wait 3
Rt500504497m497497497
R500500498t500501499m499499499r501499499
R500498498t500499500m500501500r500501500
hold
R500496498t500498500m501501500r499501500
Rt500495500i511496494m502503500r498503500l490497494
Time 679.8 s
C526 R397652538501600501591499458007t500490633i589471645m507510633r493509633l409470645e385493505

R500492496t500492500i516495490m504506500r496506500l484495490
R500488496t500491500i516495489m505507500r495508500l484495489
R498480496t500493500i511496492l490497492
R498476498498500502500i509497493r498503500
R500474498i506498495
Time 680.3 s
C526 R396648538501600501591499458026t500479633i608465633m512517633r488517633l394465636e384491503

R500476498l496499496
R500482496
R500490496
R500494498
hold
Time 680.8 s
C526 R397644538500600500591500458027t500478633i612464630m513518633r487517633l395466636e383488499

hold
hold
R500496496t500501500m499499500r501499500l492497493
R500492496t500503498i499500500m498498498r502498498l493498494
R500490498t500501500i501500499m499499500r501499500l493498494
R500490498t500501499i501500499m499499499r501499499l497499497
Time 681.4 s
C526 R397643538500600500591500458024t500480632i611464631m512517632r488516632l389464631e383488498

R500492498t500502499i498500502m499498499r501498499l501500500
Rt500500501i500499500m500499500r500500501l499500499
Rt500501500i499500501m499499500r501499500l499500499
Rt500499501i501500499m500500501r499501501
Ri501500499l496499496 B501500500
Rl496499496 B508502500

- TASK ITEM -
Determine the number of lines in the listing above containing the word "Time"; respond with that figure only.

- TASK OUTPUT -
4